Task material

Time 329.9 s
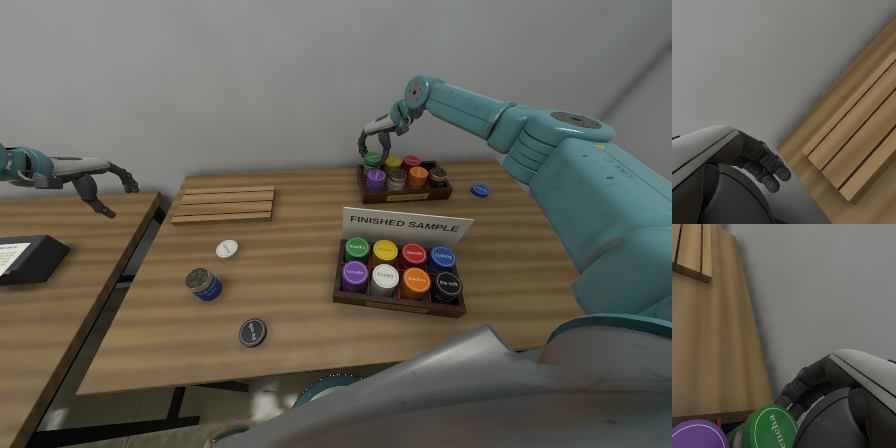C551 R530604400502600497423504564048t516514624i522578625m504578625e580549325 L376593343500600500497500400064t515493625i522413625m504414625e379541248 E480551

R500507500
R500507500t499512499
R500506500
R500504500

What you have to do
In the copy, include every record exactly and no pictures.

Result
Time 329.9 s
C551 R530604400502600497423504564048t516514624i522578625m504578625e580549325 L376593343500600500497500400064t515493625i522413625m504414625e379541248 E480551

R500507500
R500507500t499512499
R500506500
R500504500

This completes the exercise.